Abstract 4- 1055-1010
Category: Clinical
At the end of the session, participants will be able to:
- To review the pathological features of polymicrogyria, particularly in the setting of congenital CMV encephalitis (CMVE)
- To consider how the injuries in congenital CMVE can influence the balance of tensegrity within the developing brain
COI Disclosure:
I have a relationship with a for-profit and/or a not-for-profit organization to disclose. Indicate the organization(s) with which you
have/had a relationship over the previous two years and briefly describe the nature of that relationship.

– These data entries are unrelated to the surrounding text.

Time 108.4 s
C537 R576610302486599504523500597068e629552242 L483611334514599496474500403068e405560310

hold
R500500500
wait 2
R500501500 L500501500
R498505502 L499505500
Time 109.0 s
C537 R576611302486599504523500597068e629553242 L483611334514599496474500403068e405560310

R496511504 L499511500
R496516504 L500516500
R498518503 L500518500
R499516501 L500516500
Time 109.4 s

Name of for-profit or not-for-profit organization(s) : MedCBL
Description of relationship(s) : President
Presenter
The University of Western Ontario was home to my MD (1987) and NP training (1992) under John Kaufmann, Joseph Gilbert, David Ramsay, David Munoz, George Davidson, Sam Ludwin and Ian MacKenzie with memorable electives at UBC under Marg Norman and Ken Berry. Research fellowships followed under Fred Gage (UC SanDiego/Salk) and Clayton Wiley (University of Pittsburgh). I have practiced Neuropathology at the London Health Sciences Centre since 1995.
A common thread to my interests in science, medicine, and life is the analysis of visual data. Funded research has included intrauterine hypoxia/ischemia, HIV-1 associated neurotoxicity, cerebrovascular disease and epilepsy; all connected by image analysis/AI. In medical education I am interested in bias and asynchronous learning.

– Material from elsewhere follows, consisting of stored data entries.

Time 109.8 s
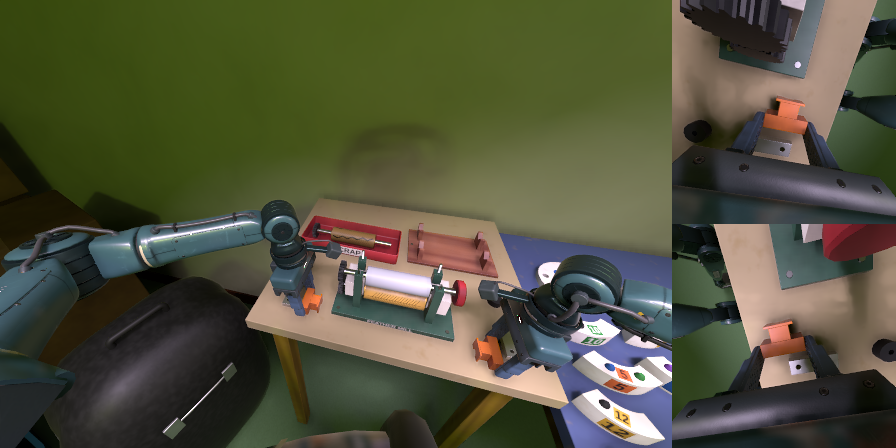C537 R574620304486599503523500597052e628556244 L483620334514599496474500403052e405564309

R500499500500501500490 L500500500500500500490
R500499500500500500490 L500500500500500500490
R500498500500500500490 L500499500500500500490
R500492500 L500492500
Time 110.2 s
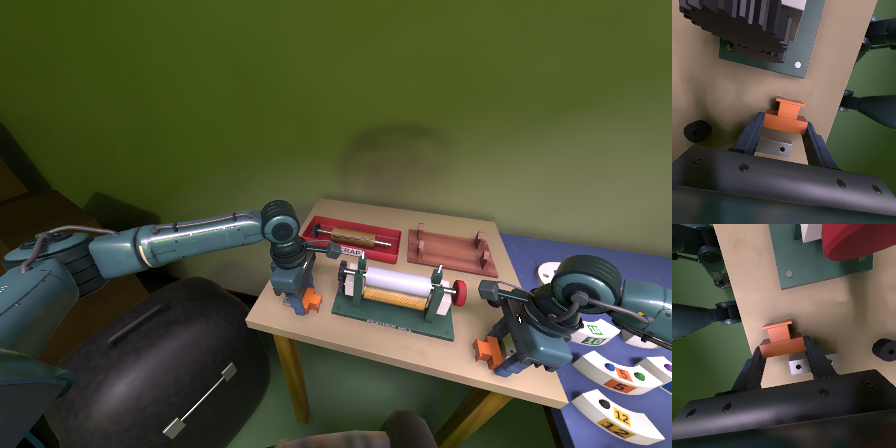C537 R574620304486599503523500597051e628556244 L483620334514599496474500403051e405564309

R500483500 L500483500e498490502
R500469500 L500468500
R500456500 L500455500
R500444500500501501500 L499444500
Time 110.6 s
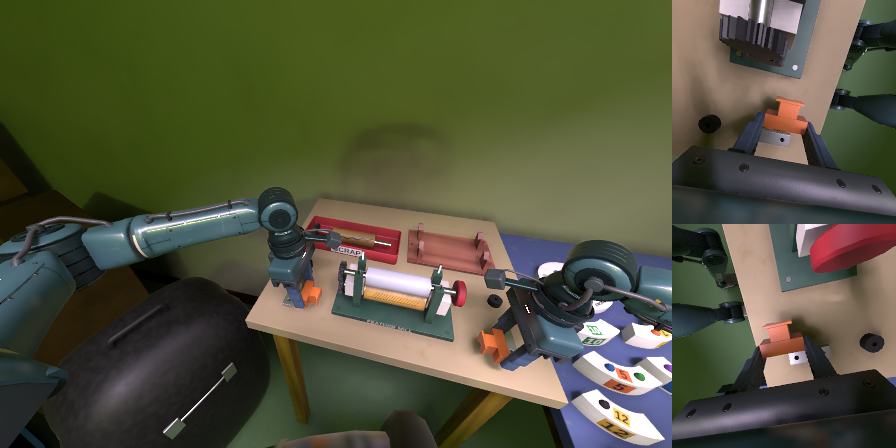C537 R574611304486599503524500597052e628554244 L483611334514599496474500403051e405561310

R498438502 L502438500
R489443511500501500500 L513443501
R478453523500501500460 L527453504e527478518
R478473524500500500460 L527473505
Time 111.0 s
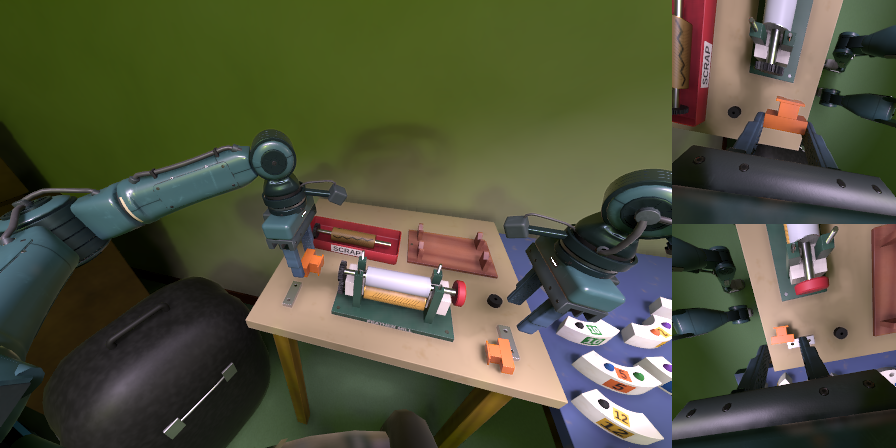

My presentation has its roots with one of my mentors, Marg Norman, who nurtured an interest in developmental anomalies of the nervous system and their frequently stunning morphology.
Authors
Robert Hammond1, Christopher Dunham2
1Department of Pathology and Laboratory Medicine, Western University, London, Ontario, Canada
2Department of Pathology and Laboratory Medicine, University of British Columbia, Vancouver, British Columbia, Canada
Target Audience:
Pathologists, Residents, Medical students, Graduate students
CanMEDS:
Medical expert, Communicator, Collaborator, Leader, Scholar
Polymicrogyria through a tensegrity lens
Polymicrogyria is an anomaly of cortical development. It may be pure or associated with other lesions. Polymicrogyria is etiologically diverse and associated with a spectrum of neurological consequences proportional to its extent and associated abnormalities. The literature has mediated a debate on the timing and significance of particular etiologies, inviting a variety of theories to account for its stereotypic architecture.

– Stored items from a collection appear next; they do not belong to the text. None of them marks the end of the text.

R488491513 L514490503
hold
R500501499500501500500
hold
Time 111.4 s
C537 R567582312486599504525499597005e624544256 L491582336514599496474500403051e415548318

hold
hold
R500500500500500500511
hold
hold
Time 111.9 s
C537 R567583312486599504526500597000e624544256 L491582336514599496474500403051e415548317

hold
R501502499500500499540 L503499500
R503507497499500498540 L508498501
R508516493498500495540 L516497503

Congenital cytomegalovirus (CMV) infection is a common cause of polymicrogyria. In a collection of such cases, ranging from 16 to 39 weeks gestational age, several findings were almost invariable: subventricular zone necrosis, subventricular germinal cell infection, radial glial disruption and injuries to the pial-glial border. Subcortical neuronal heterotopias and leptomeningeal heterotopias were also common. Clinical details and pathological findings indicate that the responsible insults occurred before neuronal migration was complete, lasted several weeks and led to a variety of structural perturbations to the developing brain.
These cases add to the evidence that polymicrogyria is not solely post-migrational and that a variety of injuries (and timings) can replicate its relatively stereotyped morphology. A reductionist focus on timing and etiology has distracted from a more fundamental and versatile construct built on the principles of tensegrity, whereby the brain’s unique morphology (and disruptions of the same) can be explained on the basis of forces that exist at the tissue, cellular and subcellular levels. The natural experiment of polymicrogyria in congenital CMV infection lends support for tensegrity as a basis for normal and abnormal morphologies while embracing the variables of timing and etiology.